In a clinical trial, a single gene therapy infusion was administered to boys with DMD. Connor Stoll was the first patient to receive the therapy at age 5, and five years after his infusion, he has had little to no regression. His parents noticed that things like climbing stairs and getting up off the floor – activities that those with DMD struggle with as they grow – have come easier for Connor.
“Connor’s 11 now, and usually boys with DMD have significant muscle weakness by this age. But we’ve been able to watch him continue to do all the things he loves, like play with his friends at recess and play baseball with his little brother,” said Connor’s mom, Kathryn Edison. “Instead of saying, ‘I can’t,’ or wanting to sit out of activities, Connor has the confidence to try new things and to be more independent.”
Easton Reed was also among the first participants in the clinical trial, and his parents observed similar improvements.

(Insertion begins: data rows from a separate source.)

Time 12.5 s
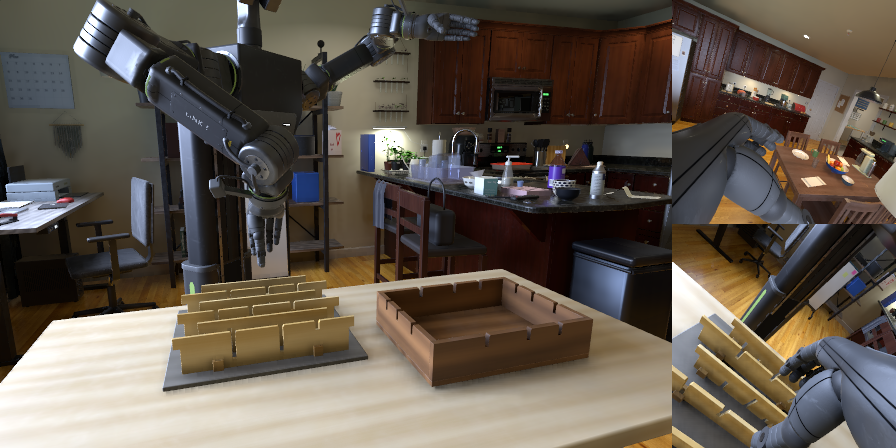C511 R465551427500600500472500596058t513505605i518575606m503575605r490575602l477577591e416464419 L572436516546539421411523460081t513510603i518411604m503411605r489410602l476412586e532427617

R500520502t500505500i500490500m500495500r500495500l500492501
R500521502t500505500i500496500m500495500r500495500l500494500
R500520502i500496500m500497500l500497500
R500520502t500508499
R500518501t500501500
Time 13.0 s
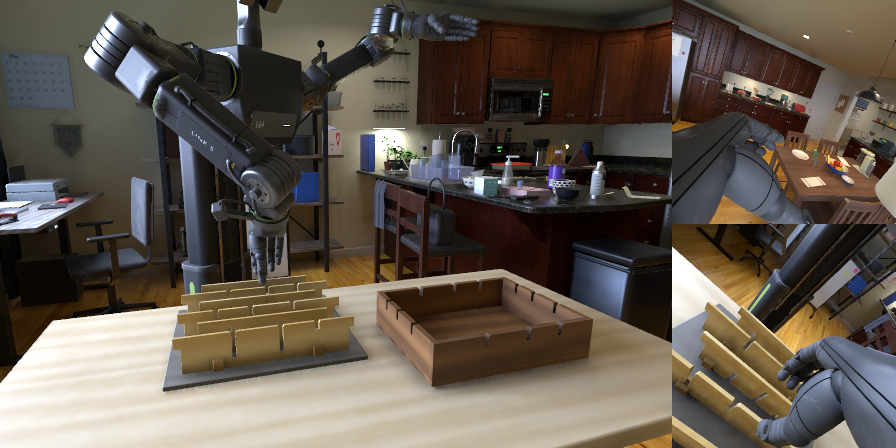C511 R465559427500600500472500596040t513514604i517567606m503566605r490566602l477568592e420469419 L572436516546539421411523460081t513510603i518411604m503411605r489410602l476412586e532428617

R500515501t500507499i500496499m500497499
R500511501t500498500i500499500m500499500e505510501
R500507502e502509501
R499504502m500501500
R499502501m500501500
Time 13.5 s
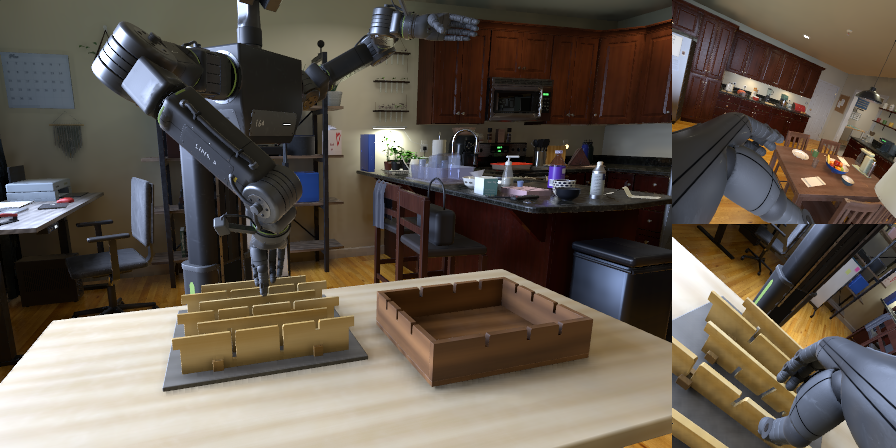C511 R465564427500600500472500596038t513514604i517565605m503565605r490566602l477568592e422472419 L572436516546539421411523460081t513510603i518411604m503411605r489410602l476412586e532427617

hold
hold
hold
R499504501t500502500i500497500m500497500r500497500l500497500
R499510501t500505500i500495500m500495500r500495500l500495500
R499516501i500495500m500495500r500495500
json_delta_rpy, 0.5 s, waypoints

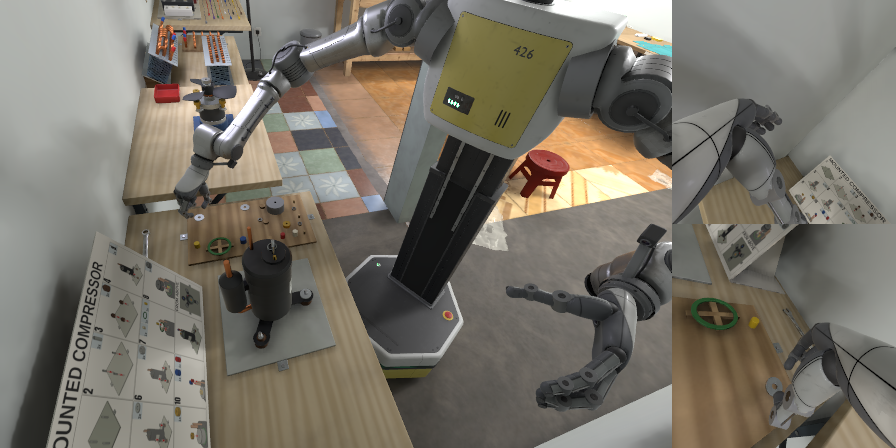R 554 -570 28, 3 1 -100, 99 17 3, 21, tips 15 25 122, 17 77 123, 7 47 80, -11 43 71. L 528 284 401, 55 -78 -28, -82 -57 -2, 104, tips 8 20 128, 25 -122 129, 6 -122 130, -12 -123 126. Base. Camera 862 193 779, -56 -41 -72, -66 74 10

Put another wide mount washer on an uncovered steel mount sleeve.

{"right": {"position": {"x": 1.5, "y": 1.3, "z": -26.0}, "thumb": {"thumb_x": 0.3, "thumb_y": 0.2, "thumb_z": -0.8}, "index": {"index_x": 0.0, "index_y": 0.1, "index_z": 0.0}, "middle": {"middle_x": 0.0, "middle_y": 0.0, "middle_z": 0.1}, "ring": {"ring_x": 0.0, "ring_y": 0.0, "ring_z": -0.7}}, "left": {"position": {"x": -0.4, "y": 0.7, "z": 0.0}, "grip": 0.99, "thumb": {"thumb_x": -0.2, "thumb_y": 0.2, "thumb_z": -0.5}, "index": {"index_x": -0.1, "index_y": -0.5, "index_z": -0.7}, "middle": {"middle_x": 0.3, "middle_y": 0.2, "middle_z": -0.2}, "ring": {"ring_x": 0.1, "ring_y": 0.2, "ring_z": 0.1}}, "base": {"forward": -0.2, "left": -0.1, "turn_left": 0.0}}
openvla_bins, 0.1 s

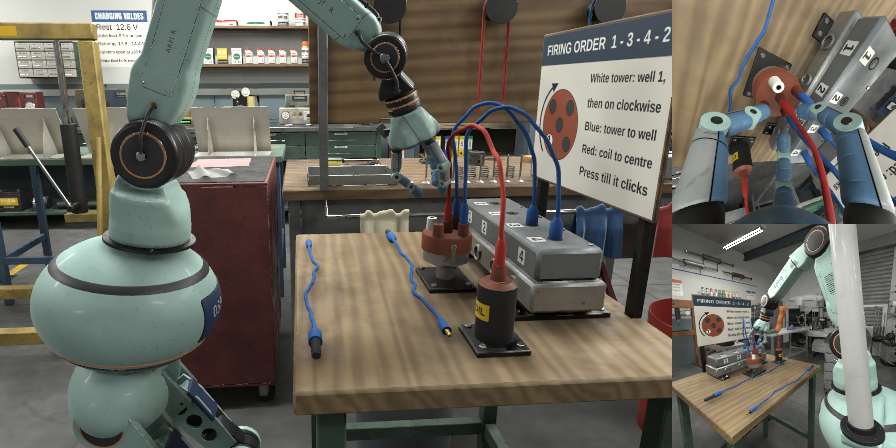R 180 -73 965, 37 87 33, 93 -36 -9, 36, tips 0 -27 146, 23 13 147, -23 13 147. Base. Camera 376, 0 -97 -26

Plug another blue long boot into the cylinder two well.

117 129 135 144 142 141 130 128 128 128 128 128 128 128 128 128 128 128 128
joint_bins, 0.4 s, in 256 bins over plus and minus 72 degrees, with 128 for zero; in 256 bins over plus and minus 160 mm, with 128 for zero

“We weren’t quite sure what to expect after the gene therapy infusion, but about a week later we started to notice he was better able to keep up with his siblings when they were playing. Probably the most remarkable thing was he’d start just cruising up the stairs, and that’s something we had never seen him do before,” said Easton’s mom, Cassie Reed. “This therapy gave Easton his childhood back and let him be a little boy.”
The success of boys like Connor and Easton offers hope for a healthier future and longer life for thousands of others with DMD who may benefit from this new gene therapy. As doctors learn more about the long-term effects and benefits of the gene therapy, supplemental treatments for those with DMD are in development to slow disease progression and improve mobility.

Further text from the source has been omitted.